30 Mayıs 2021 Pazar

Çekirge

Bir zıplarım.

İki zıplarım.

Üçüncüyü de zıplarım.

Dördüncüyü de.

 

Pes etmem.

 

Önümdeki kaya ne kadar büyükse, ben de o kadar büyük zıplarım- ta ki kayayı geçene dek.
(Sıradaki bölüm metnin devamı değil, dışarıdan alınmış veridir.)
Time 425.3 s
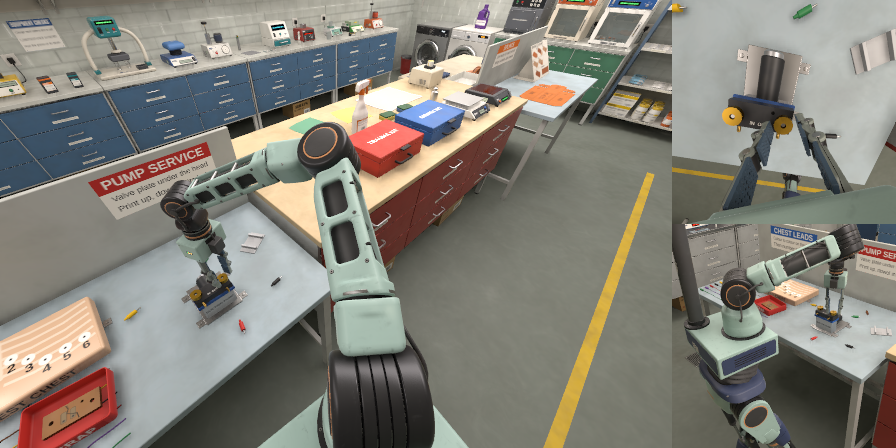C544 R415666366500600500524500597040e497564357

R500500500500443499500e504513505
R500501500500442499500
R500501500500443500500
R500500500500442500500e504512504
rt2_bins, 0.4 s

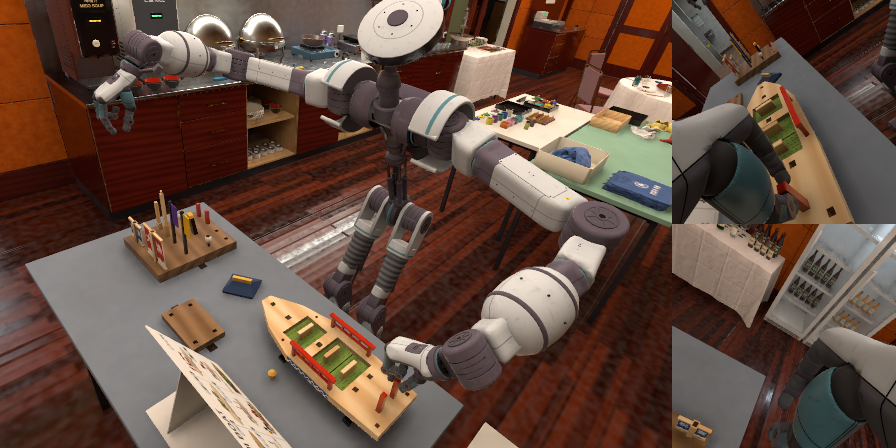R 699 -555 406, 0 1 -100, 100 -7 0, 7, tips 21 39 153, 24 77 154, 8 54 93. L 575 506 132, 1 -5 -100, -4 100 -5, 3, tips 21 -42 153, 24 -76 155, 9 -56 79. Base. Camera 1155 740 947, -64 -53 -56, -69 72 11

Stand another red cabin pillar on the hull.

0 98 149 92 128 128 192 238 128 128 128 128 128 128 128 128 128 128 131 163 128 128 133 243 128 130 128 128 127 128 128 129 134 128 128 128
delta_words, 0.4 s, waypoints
Önümdeki çamur birikintisi istediği kadar geniş olsun;

Çamura bulansam da geçene kadar zıplarım.

 

Geriye dönüp geçtiğim zorluklara bakar, yanlış da olsalar beni bu noktaya getirdikleri için teşekkür eder, gururlanırım ve önüme bakarım.

 

Engeller hiç bitmez;

Ama ben onları engel olarak görmem;

Kendimi geliştirmek için yeni bir şans, yeni bir macera, yeni bir keşif olarak görürüm hepsini ve başkalarının ızdırap çekmesinin aksine ben hepsinden büyük keyif alırım,
Başaramasam da;

Başaramamak gibi bir durum yok çünkü.

Kayıp yok.

Son yok.

 

Kayısı ağacı kışla birlikte kurusa, yoğun karın saldırısına bile uğrasa, baharda güneşten aldığı ışıkla yeniden açar tomurcuklarını.
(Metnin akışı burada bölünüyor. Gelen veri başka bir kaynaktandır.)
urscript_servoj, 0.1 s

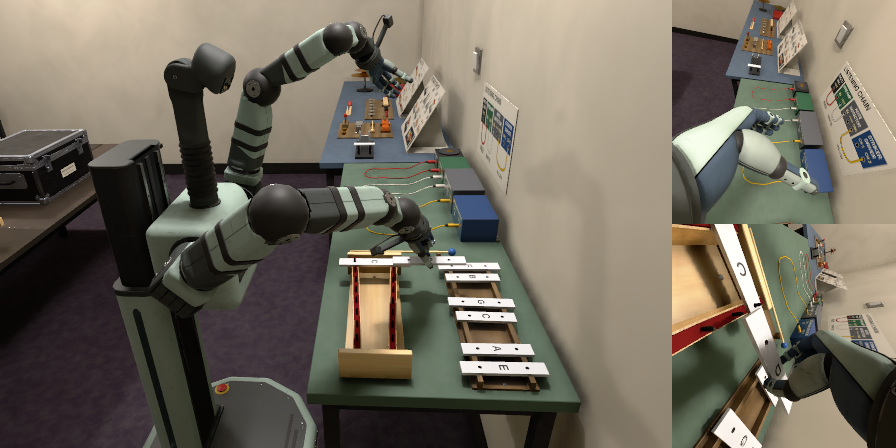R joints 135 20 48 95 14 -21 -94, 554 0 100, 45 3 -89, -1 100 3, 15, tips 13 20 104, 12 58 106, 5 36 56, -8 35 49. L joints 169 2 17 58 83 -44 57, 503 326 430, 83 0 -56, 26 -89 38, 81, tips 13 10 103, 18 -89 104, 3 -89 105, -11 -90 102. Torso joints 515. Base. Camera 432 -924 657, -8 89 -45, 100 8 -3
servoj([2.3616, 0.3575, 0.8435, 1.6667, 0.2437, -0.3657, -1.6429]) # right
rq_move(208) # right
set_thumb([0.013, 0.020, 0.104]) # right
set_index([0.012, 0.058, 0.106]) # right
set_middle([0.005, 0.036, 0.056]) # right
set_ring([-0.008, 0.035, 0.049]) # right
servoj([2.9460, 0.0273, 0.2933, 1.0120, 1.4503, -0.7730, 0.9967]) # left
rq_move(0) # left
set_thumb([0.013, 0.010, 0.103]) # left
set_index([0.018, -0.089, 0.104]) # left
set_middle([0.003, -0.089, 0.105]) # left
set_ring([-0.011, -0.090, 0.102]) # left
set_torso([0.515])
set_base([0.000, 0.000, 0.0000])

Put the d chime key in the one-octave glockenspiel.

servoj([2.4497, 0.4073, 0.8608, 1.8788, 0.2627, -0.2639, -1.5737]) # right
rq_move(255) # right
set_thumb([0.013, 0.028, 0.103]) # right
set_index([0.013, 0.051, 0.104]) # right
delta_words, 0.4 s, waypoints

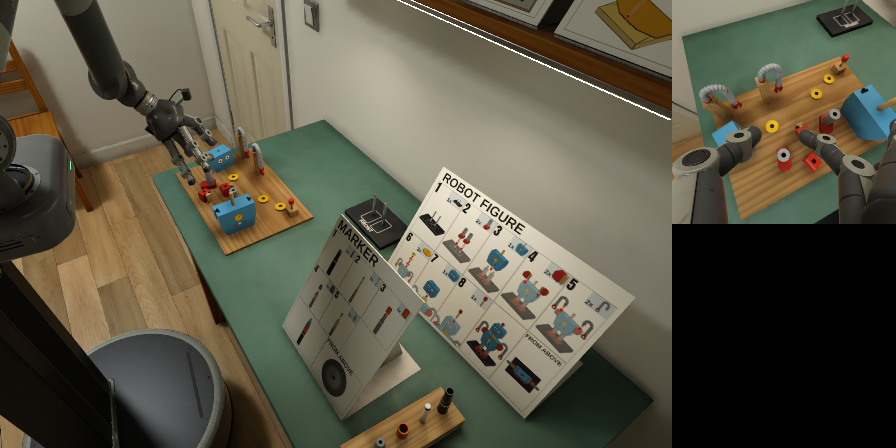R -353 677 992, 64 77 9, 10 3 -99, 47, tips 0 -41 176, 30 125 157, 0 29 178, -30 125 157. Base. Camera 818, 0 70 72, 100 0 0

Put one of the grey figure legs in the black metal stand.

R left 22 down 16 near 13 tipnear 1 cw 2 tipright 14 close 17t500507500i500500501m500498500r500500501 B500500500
Ben de gücümü içimdeki güneşten alıyorum.

Sonsuz bir ışık bu.

Kayısı ağacına olduğu gibi üstüme ne kadar kar da yağsa, en sert kış bile yaşansa benim yaşadığım mevsim hep yazdır, kışım hiç gelmedi ki, bulutlar kaplamadı ki bir kere bile olsa gökyüzümü.
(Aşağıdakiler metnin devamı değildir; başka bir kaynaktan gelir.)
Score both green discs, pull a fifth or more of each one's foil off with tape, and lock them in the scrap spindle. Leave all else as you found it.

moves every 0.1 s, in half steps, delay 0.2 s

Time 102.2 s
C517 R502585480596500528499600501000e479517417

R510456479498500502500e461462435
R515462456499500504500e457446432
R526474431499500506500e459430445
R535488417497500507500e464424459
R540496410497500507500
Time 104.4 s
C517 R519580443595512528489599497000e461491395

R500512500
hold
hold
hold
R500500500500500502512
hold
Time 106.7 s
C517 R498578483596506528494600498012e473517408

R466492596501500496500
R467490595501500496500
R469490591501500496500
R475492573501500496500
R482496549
Kış da güzel, o da yaşanmalı belki;
Ama benim korkularla ve güvensizliklerle harcayacak kadar çok vaktim yok.

Zaten güneşim sonsuz benim, ben istesem bile o kışın gelmesine izin vermez.

 

Bir zıplarım, iki zıplarım, üçüncüyü de zıplarım.

Dördüncüde kayısı ağacının en yüksek dalına zıplarım, yukarıdan daha geniş görürüm aşağıyı.

Her ne kadar bir çekirge olarak küçük bir yapıya sahip olsam da ufkum büyüktür benim.

 

Kayısı ağacı ve ben, yukarılardan bir yerden, sıcacık bir güneşin altında; güneşin görkemini izleyip içimizdeki güneşin sıcaklığıyla kendimize güvenerek bekleriz yeni savaşları ve yavaş yavaş batan güneşi izleriz huzurla.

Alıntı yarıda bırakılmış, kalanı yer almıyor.